Рука-манипулятор вновь, пошарив под водой, начинает подъем. На этот раз достает тележку из супермаркета.
Некоторое время наблюдаем за действом, затем разворачиваем «Олексу» и возвращаемся к внутреннему полукольцу. Аудиогид приходится отключить, маршрут уже не совпадает с описанием.
Некоторые мосты через канал столь широки, что мы движемся под ними как в туннеле. Проходим мимо цветочного рынка, он расположен прямо на баржах, стоящих у стенки. Попадаем на обширный перекресток.
Пытаюсь свернуть на центральный канал красных фонарей. Но знак на мостике указывает, что проход закрыт. А чтобы непослушные лодки не проскочили мимо, проход под мостом перегорожен деревянной балкой. Приходится искать другой путь. Выясняется, что мой навигатор показывает высоты мостов не на всем маршруте. Но, судя по опыту, в основном высота малых мостиков составляет метра два, иногда выше. «Олексе» со сложенной мачтой этого хватает, еще и остается сантиметров двадцать пространства до свода каменных конструкций.
Вообще-то в Амстердаме все мостики, под которыми предусмотрено движение лодок, имею знаки с высотой и шириной прохода. Помимо этого, есть каналы с односторонним движением, а в центральной части города установлены знаки «соблюдай тишину».

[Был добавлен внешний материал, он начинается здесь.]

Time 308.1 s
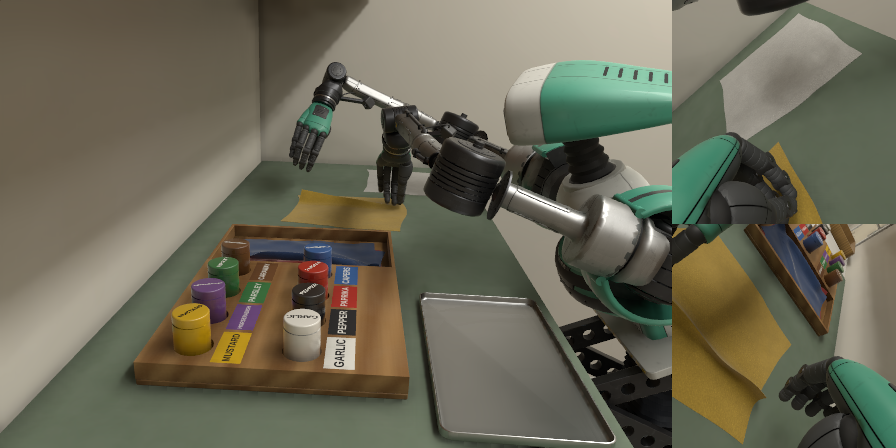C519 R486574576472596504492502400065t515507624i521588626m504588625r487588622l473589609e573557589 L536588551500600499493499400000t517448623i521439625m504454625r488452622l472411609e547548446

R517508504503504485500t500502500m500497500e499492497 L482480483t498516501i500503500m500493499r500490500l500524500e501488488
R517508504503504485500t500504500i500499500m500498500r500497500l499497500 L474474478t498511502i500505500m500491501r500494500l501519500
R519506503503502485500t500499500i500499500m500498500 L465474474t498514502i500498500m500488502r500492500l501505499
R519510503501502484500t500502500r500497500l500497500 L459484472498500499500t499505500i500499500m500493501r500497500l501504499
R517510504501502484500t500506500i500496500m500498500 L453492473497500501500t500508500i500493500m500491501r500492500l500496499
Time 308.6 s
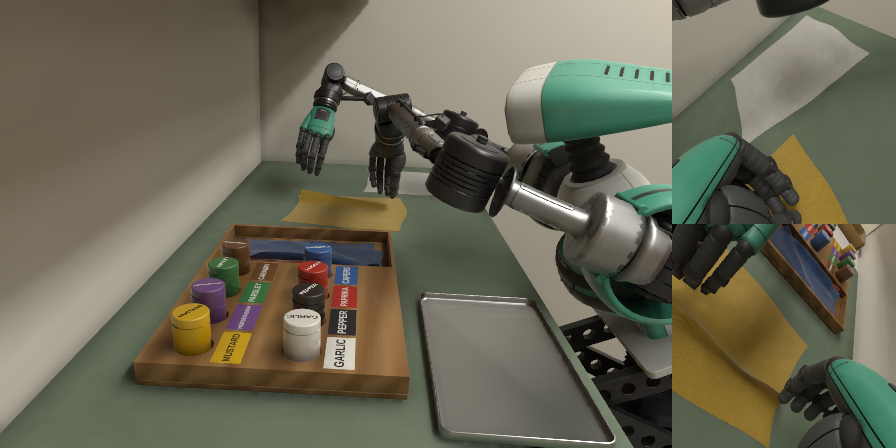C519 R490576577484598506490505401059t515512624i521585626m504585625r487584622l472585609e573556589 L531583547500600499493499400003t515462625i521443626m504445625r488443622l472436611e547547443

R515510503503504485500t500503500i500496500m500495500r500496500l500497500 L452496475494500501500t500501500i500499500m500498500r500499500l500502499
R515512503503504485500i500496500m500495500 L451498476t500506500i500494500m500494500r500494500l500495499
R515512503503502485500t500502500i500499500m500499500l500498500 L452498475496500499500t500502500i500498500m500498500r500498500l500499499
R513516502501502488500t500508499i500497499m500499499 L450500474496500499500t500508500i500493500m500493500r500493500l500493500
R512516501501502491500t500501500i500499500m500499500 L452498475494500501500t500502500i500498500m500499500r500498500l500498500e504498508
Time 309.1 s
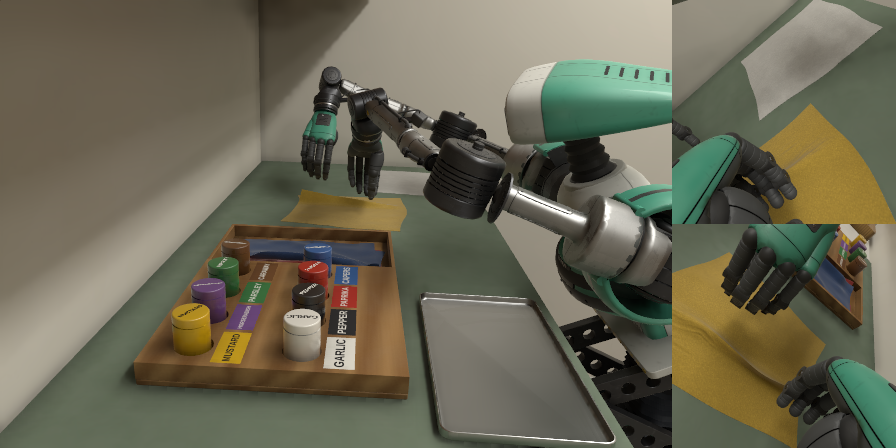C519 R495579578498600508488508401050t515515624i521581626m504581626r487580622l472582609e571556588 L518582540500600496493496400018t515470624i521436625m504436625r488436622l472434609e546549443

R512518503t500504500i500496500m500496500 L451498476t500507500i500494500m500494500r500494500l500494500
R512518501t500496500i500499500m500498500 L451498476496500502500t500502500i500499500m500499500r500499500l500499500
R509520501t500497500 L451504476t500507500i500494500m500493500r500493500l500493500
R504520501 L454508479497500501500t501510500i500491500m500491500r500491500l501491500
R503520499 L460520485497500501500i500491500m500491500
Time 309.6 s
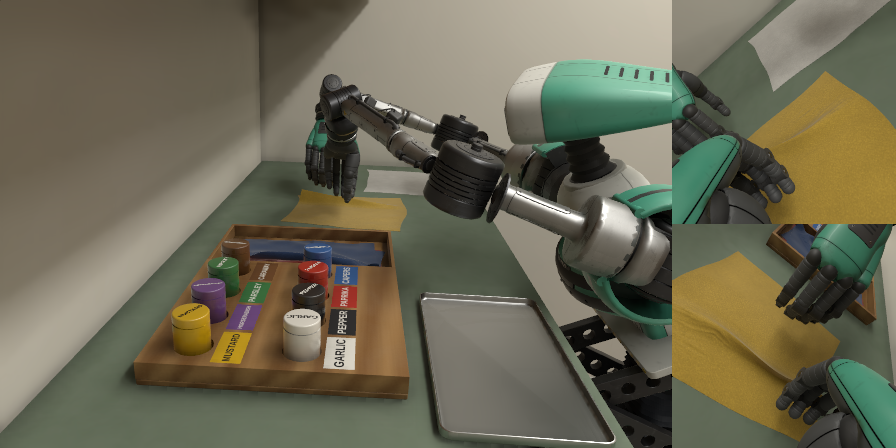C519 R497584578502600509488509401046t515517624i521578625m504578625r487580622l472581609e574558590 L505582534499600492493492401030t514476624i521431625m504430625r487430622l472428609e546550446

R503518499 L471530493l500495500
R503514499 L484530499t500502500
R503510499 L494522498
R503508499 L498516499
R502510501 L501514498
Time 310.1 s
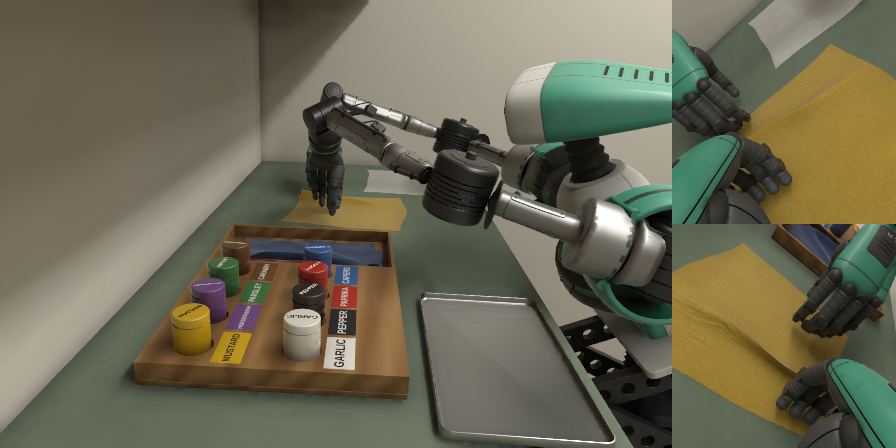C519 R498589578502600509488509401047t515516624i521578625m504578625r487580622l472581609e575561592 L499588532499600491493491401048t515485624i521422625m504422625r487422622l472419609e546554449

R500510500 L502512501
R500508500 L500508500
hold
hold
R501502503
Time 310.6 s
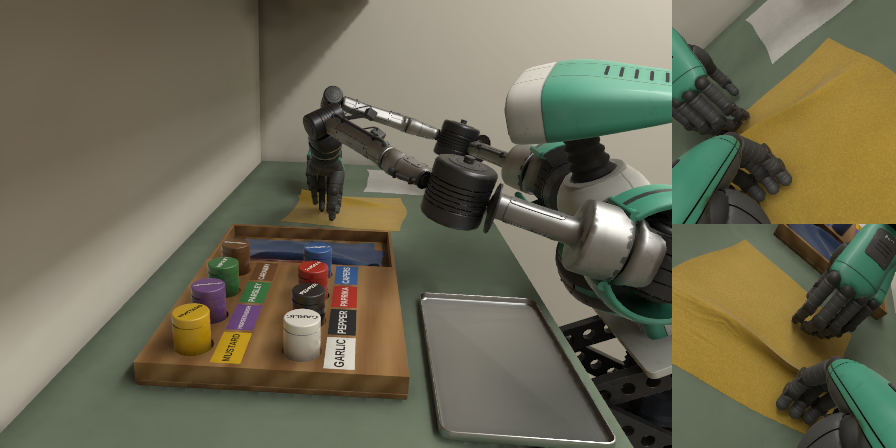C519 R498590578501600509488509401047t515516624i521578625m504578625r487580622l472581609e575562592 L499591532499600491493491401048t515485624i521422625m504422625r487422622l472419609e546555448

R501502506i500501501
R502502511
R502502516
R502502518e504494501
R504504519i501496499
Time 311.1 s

— Смотри, — Павел указывает новый для меня знак с изображением писающего мальчика.
— Это предупреждение, что с моста в этом месте люди могу мочиться в воду, — поясняет матрос.
Я не в восторге от этой новости. Сразу же стараюсь уйти из узких каналов в более широкие, где нет подобных знаков. Павел смеется. Я и раньше видел на берегах кабины писсуаров, которые сливают нечистоты прямо в воды канала, но перспектива получить порцию на борт яхты меня никак не прельщает.
Звонит телефон Павла. Он что-то оживленно обсуждает на голландском языке.
— Дим, я уйду на несколько часов, нужно срочно исправить обнаруженную ошибку в моем коде.
Пристаю к ближайшей стенке. Павел выбирается на сушу.
— Как остановишься, скинь координаты, я вернусь, как только освобожусь. Все, что в пакете, можешь начинать без меня.
Без матроса двигаюсь по каналу значительно медленнее. Прижимаясь к краю берега, пропускаю другие лодки. Смотрю по сторонам. Улавливаю специфический запах травки. Понимаю, что зашел в район популярных кофешопов вперемежку со смартшопами.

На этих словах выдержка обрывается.